Analisadaily.com, Medan – Sejak Juli 2025, Perum Bulog telah menyalurkan beras Standar Pasokan dan Harga Pangan (SPHP) sebanyak 1,3 juta ton di seluruh Indonesia. Khusus di Sumatera Utara (Sumut), jumlahnya mencapai 5.600 ton yang digelontorkan melalui program Gerakan Pangan Murah (GPM) untuk menstabilkan harga beras di pasaran.

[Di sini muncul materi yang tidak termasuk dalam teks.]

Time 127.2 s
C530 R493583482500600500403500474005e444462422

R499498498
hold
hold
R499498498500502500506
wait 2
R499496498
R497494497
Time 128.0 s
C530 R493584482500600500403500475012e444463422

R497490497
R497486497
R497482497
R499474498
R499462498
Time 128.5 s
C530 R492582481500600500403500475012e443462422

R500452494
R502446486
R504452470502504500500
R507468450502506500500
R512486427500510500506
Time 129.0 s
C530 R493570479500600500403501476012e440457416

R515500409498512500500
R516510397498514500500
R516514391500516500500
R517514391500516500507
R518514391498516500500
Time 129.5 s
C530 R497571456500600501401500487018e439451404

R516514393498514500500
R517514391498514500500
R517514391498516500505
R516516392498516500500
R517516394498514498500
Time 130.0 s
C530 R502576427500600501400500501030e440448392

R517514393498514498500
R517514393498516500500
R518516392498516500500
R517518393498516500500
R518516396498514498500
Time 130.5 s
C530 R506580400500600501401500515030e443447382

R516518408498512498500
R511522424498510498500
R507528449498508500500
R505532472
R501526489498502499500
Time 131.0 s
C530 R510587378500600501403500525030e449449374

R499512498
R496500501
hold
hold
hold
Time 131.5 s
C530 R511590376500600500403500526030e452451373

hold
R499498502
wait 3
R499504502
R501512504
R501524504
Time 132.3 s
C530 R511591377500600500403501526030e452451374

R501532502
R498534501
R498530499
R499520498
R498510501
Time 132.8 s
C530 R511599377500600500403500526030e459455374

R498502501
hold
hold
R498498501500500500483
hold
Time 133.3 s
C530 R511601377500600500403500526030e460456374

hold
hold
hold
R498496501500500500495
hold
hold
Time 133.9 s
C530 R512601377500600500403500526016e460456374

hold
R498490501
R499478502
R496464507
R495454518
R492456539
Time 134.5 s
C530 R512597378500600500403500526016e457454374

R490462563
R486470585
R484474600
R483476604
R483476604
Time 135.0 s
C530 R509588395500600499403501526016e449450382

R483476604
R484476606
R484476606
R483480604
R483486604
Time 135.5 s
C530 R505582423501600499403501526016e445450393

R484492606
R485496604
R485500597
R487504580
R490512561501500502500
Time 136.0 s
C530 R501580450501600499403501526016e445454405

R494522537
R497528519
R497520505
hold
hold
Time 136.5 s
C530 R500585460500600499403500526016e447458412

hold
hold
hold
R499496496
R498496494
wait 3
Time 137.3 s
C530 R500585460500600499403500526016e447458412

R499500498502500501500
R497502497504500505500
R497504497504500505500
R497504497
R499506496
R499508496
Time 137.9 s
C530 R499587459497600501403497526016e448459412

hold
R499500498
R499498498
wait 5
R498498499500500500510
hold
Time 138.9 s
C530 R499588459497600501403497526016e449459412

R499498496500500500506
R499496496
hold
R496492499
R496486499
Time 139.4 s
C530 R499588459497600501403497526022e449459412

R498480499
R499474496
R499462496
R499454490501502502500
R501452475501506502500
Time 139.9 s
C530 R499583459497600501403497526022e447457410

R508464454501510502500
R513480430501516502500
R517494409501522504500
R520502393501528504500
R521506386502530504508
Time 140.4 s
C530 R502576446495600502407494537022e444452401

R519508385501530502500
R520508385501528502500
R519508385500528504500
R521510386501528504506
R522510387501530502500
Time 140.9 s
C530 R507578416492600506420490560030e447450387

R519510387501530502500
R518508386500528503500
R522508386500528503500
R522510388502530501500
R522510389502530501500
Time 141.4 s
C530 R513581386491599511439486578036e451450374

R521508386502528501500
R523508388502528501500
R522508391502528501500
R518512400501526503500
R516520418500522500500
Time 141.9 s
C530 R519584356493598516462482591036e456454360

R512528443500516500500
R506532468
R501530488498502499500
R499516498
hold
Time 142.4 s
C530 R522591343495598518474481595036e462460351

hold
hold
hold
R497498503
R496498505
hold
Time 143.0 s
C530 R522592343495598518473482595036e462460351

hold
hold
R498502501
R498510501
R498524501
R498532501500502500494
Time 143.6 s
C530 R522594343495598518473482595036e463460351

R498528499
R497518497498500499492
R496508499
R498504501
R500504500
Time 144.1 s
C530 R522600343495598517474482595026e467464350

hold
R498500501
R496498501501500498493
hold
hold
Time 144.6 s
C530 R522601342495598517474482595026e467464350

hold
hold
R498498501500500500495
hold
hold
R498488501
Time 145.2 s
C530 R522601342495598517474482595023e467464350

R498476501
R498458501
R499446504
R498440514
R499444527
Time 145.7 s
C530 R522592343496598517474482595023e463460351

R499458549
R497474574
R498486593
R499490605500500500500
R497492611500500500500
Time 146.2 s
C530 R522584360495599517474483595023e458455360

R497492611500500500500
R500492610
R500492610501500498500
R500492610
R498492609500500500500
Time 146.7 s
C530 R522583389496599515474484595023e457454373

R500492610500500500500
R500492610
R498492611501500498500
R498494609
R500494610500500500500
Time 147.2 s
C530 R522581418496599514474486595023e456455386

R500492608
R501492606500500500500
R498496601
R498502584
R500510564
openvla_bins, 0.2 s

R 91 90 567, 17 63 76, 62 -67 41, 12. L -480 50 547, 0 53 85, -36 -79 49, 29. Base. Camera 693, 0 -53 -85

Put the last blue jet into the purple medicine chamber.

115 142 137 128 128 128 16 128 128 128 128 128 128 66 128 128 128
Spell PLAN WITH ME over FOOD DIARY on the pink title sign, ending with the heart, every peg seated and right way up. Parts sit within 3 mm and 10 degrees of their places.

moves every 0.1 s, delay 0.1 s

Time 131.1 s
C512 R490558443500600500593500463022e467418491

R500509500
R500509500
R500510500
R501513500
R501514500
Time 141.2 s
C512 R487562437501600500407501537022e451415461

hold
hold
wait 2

Dengan harga beras di pasaran yang melambung hingga Rp17.000 per kilogram, beras SPHP laris diburu warga. Di pasar ritel dan titik-titik GPM di kecamatan, beras ini dijual Rp58.000 per kantong ukuran 5 kilogram, atau setara Rp11.600 per kilogram.
Meski lebih murah dibanding beras komersial lainnya, tidak semua masyarakat berpenghasilan rendah tertarik mengonsumsinya. Sebagian mengeluhkan kualitas beras SPHP yang dianggap kurang pulen, bahkan disebut “gersang” dan terasa kurang enak.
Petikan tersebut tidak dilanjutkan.